I mentioned in one of my other posts that I started Weight Watchers (again) in March 2011. Something I started doing over the last few months, in conjunction with eating healthy, is drafting up a weekly activity/exercise plan. Exercise is half, if not more, of the equation when losing weight and maintaining weight loss, so I knew that a plan was something that would help me lose those last few pounds and maintain my weight goal.
I typically know my schedule one week ahead of time, so I knew a weekly plan was something I could commit to. Of course, we all have hiccups and unexpected things come up, but it’s important to be flexible and not give up just because something didn’t go according to plan. It’s important to really commit to doing something for 30 minutes each and every day, even if it’s just two short walks a day.

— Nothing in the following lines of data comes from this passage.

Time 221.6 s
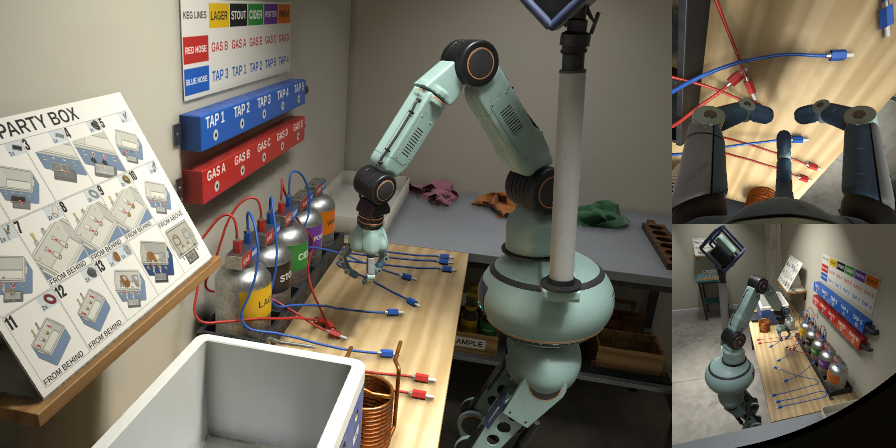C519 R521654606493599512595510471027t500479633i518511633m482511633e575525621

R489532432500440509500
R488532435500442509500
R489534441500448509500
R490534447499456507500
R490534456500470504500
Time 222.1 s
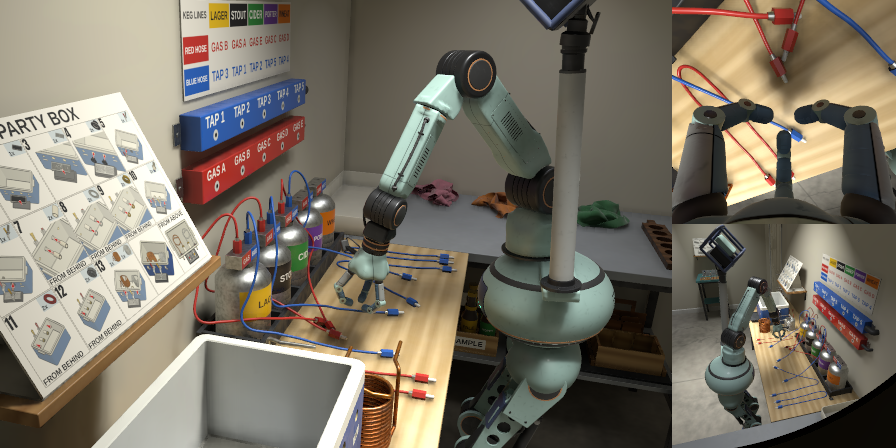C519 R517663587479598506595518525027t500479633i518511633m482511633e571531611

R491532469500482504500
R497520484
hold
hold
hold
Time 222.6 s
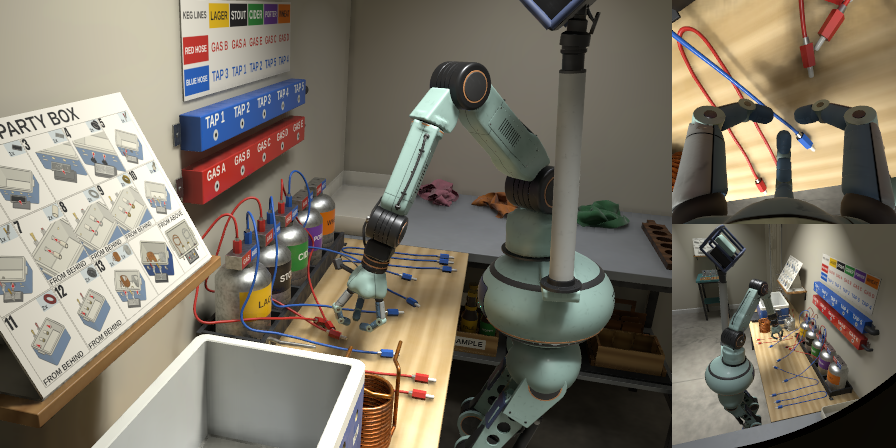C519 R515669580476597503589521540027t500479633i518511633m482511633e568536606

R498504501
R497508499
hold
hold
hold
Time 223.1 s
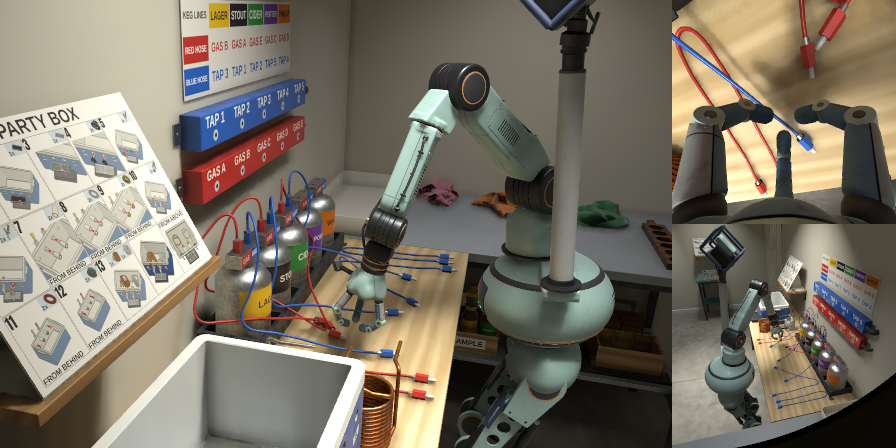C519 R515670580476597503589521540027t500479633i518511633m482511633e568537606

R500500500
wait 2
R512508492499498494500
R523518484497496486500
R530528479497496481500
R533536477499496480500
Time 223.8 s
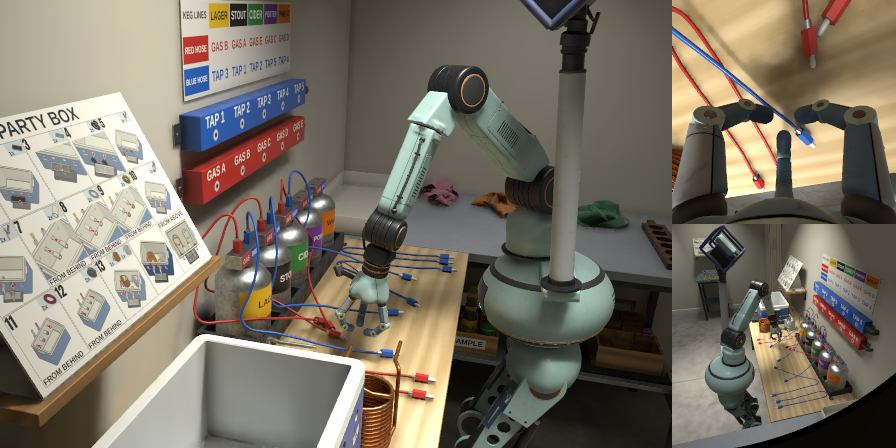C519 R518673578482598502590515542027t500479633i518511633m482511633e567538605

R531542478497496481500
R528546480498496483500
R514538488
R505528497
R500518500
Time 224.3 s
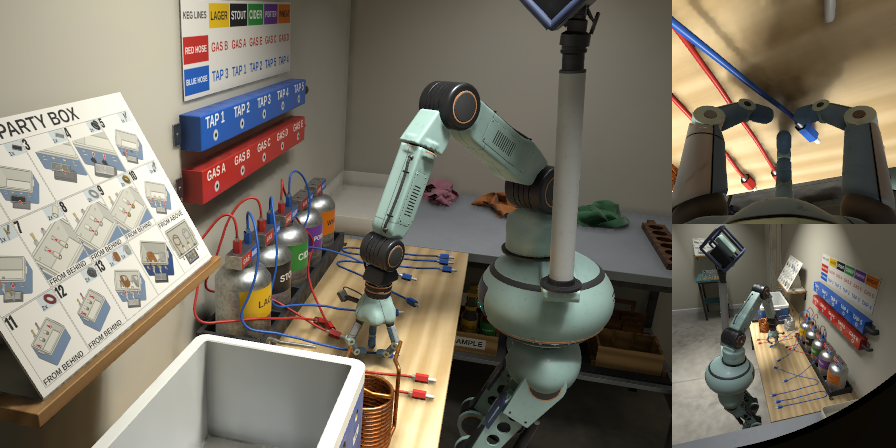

Even though I’ve drafted these plans for several weeks now, I vowed to really commit to my plan starting in February. I knew my schedule had to be reasonable – I just don’t have time or energy to exercise hardcore 5x a week – so I added some long walks or weights some days. My results so far are the following:
- Week ending 2/11: Five out of seven days of activity including 3 walks, 2 runs, 1 cardio-kickboxing session, and one strength training sessions
- Week ending 2/18: Five out of seven days of activity including 3 walks, 2 runs, and one strength training sessions
So far this week, I’m 3 for 3 which is a good sign of things to come. I have one run, one walk, one cardio-kickboxing session, and one strength training sessions under my belt so far. On my plan is 4-5 walks (weather permitting), 3 runs, and 2 strength training sessions. I tend to fall off with activity at the end of the week, so those are times when I really need to focus, focus, focus. My muscles are already a little sore from this week’s exercise, but it’s only making me more motivated to keep with it.
The only problem with being more active if you want to eat everything in sight, including crap you really shouldn’t be eating but really want to. It’s important to find the right balance and I’m still trying to find it.
What tools do you use to stay on track with your health? How are you balancing food and exercise? What can you do to make your lifestyle a little more active?